There was no doubt that Hisui had thought this through for my sake. So, I decided to go along with her idea.
“Okay, I’ll start when I clap my hands, alright?”
“O-okay.”
Her hands clapped lightly—clap—and echoed through the room. Apparently, that was the signal. Hisui was now my Mama.
…What am I even supposed to do here?
“Alice, come here?”
Hisui held her arms out to me.
Hesitantly, I stepped forward, and she closed her arms around me, pulling me gently into her chest.
She hugged me close and began stroking the back of my head.
“There, there. Mama’s here now.”
She said it with obvious embarrassment, which somehow made me feel embarrassed too.

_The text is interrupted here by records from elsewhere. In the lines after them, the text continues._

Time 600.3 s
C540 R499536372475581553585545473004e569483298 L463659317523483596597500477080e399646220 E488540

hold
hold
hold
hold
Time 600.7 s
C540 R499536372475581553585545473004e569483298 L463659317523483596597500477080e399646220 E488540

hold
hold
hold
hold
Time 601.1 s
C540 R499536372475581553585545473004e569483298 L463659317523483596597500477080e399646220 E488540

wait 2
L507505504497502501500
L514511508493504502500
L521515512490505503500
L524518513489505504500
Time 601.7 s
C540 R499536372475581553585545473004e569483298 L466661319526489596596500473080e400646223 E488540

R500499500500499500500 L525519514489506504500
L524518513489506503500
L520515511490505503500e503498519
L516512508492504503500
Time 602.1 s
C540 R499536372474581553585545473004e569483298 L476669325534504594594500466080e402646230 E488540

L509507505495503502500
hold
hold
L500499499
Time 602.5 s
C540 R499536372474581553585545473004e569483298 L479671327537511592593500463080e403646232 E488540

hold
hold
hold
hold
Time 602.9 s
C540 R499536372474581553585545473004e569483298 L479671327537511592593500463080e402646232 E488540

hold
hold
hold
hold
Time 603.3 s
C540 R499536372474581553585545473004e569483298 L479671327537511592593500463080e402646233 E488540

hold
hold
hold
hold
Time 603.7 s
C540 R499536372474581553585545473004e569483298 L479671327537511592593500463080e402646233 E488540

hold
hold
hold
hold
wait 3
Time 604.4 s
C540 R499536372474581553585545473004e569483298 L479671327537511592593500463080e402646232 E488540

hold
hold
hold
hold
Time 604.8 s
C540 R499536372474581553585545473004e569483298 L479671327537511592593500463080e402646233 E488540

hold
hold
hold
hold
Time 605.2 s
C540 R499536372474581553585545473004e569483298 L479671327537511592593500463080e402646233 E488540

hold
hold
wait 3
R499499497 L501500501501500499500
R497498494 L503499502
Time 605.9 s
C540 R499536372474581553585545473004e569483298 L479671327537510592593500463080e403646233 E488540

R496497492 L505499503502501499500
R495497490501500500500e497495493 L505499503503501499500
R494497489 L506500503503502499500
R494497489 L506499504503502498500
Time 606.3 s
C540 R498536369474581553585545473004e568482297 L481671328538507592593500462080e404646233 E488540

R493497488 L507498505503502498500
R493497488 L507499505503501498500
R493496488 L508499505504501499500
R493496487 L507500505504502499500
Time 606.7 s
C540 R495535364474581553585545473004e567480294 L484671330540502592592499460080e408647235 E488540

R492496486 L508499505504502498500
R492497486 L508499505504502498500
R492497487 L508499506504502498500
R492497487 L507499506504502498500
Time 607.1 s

Her arms held me tightly, so I couldn’t escape. I buried my face in her chest instead, trying to hide my expression.
Ah… so soft...
She’s definitely wearing a bra and an inner shirt, but even through that, Hisui’s chest was still unbelievably fluffy. I shifted my head left and right, taking in the softness.
“Fufu… You can be as clingy with Mama as you want, okay?”
She patted my back gently—pom, pom—then slowly rubbed up and down. It was like my whole body was melting into comfort.
“You’re doing your best, Alice. I’m proud of you.”
“Mmm…”
That one hit a bit too hard. I felt something welling up inside me and, to hold it back, I wrapped my arms around Hisui and hugged her tightly in return.
“...Hisui.”
“Mama.”
She corrected me gently, almost like a soft scolding.
“U-uhh—”
“When it’s just the two of us, call me Mama, okay?”
“……Mama?”
“Yes, it’s Mama.”
“Mama…”
“There, there, my sweet Alice.”
It was a bewitching absolution.
Because it’s Mama, it’s okay to be spoiled.
Accepting Mama’s love is only natural.
It was a warm sensation—like sinking into a bath. All the tension in my body melted away, and I felt myself slowly, deeply submerging.
“It’s alright… so don’t cry.”
Cry? Who’s crying?
…Me?
“Why…?”
“It’s fine. Mama understands everything.”
A tight, strong, yet gentle embrace.
“…Mama… Mamaaa…”
I clung to her helplessly, surrendering to my emotions.
“Yes, yes.”
She accepted all of me.
“Alice, I love you. Love you, love you, love you…”
The whispered words of love in my ear.
It was as if my heart—this fragile vessel—was being filled with love. As the container overflowed, every other emotion spilled away.
“Now then, let’s lie down, shall we?”
Hisui leaned back, pulling me with her. Cradled in her arms, I lay beside her.
“Alice loves breasts, doesn’t she…? Then, how about some breast time now?”
The buttons of Hisui’s dress shirt came undone before my eyes. The white lace bra, her breasts—voluminous, overwhelming breasts—filled my vision.
Faced with them, I could only obey my instincts—whether they were those of a man, those of a child, or something else entirely, I didn’t know.